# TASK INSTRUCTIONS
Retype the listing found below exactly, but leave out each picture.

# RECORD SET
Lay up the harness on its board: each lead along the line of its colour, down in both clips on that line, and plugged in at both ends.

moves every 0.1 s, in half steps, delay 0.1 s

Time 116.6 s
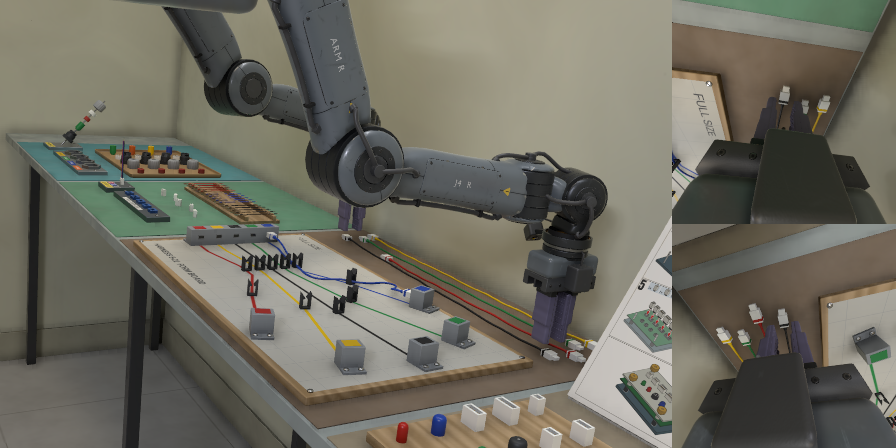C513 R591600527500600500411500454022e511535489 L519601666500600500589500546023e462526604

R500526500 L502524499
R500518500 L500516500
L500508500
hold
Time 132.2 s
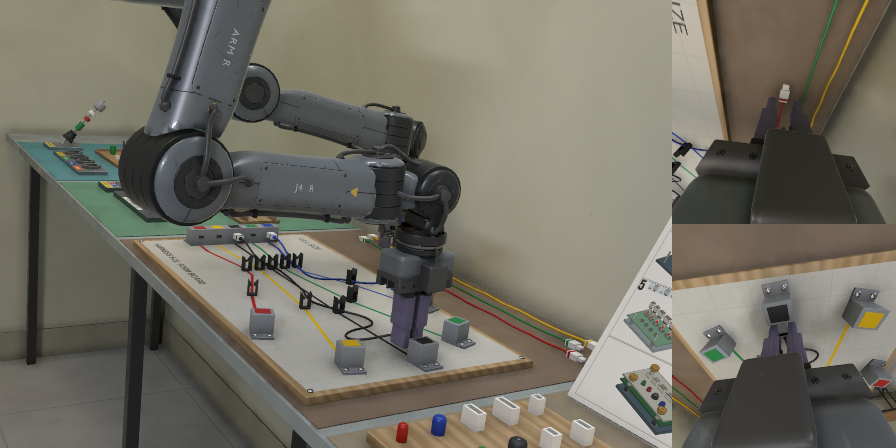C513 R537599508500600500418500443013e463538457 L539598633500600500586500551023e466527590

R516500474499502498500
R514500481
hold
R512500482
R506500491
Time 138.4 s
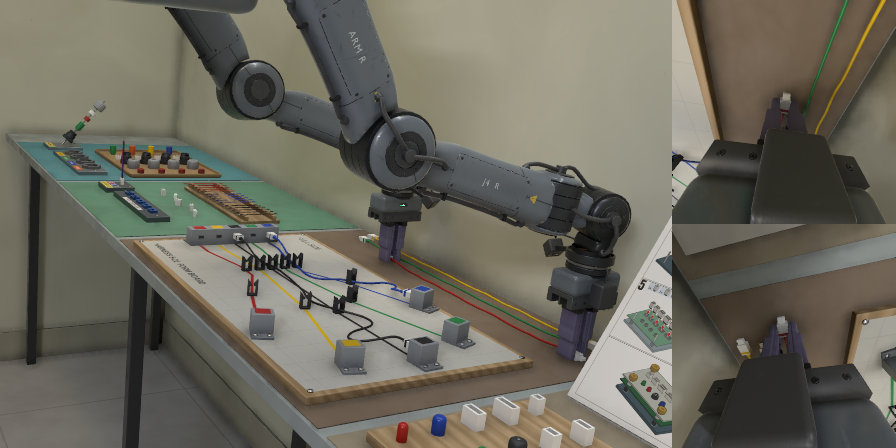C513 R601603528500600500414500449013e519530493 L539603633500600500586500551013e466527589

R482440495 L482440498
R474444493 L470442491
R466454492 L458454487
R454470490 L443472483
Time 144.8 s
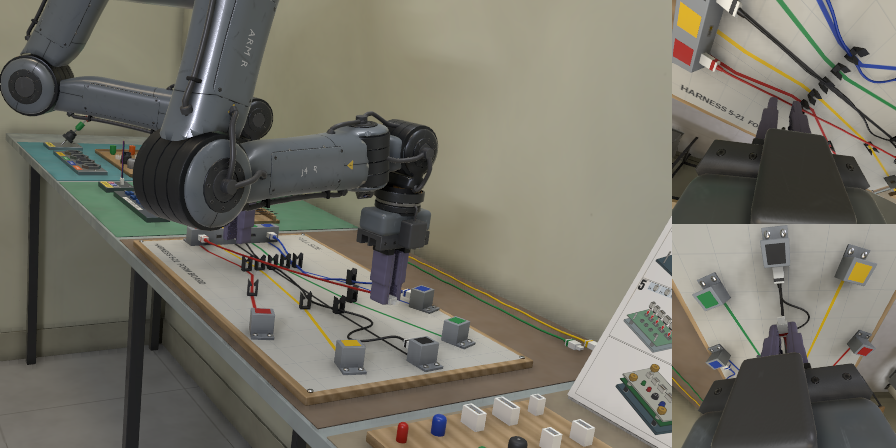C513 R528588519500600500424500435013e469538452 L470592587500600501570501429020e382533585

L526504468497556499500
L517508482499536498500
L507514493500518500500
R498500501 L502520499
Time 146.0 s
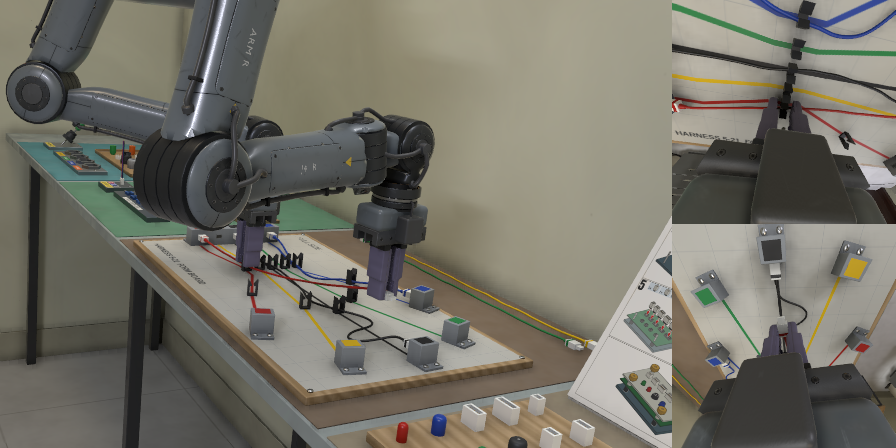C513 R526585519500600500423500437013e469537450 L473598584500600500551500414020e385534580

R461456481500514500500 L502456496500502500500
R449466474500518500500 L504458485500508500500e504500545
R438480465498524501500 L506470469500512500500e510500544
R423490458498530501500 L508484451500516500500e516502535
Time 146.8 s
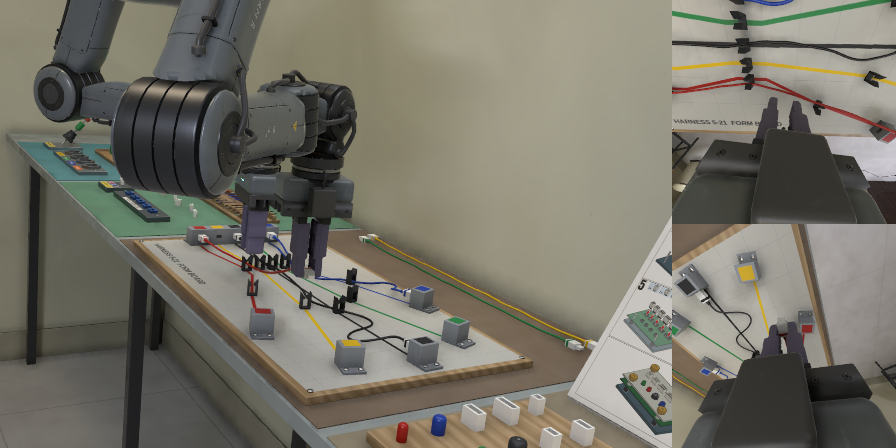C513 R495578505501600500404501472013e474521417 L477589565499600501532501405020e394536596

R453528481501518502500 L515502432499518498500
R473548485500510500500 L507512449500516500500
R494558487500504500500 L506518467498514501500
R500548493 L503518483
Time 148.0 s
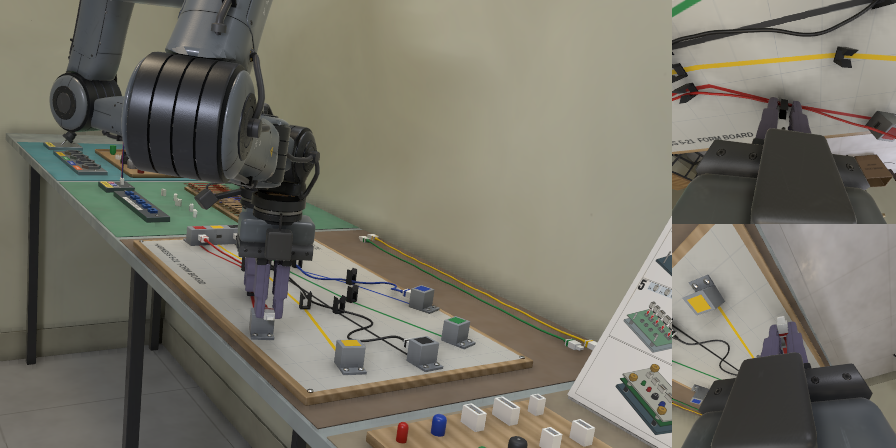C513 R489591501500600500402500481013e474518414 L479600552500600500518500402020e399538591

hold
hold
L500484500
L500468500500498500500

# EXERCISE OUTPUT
Lay up the harness on its board: each lead along the line of its colour, down in both clips on that line, and plugged in at both ends.

moves every 0.1 s, in half steps, delay 0.1 s

Time 116.6 s
C513 R591600527500600500411500454022e511535489 L519601666500600500589500546023e462526604

R500526500 L502524499
R500518500 L500516500
L500508500
hold
Time 132.2 s
C513 R537599508500600500418500443013e463538457 L539598633500600500586500551023e466527590

R516500474499502498500
R514500481
hold
R512500482
R506500491
Time 138.4 s
C513 R601603528500600500414500449013e519530493 L539603633500600500586500551013e466527589

R482440495 L482440498
R474444493 L470442491
R466454492 L458454487
R454470490 L443472483
Time 144.8 s
C513 R528588519500600500424500435013e469538452 L470592587500600501570501429020e382533585

L526504468497556499500
L517508482499536498500
L507514493500518500500
R498500501 L502520499
Time 146.0 s
C513 R526585519500600500423500437013e469537450 L473598584500600500551500414020e385534580

R461456481500514500500 L502456496500502500500
R449466474500518500500 L504458485500508500500e504500545
R438480465498524501500 L506470469500512500500e510500544
R423490458498530501500 L508484451500516500500e516502535
Time 146.8 s
C513 R495578505501600500404501472013e474521417 L477589565499600501532501405020e394536596

R453528481501518502500 L515502432499518498500
R473548485500510500500 L507512449500516500500
R494558487500504500500 L506518467498514501500
R500548493 L503518483
Time 148.0 s
C513 R489591501500600500402500481013e474518414 L479600552500600500518500402020e399538591

hold
hold
L500484500
L500468500500498500500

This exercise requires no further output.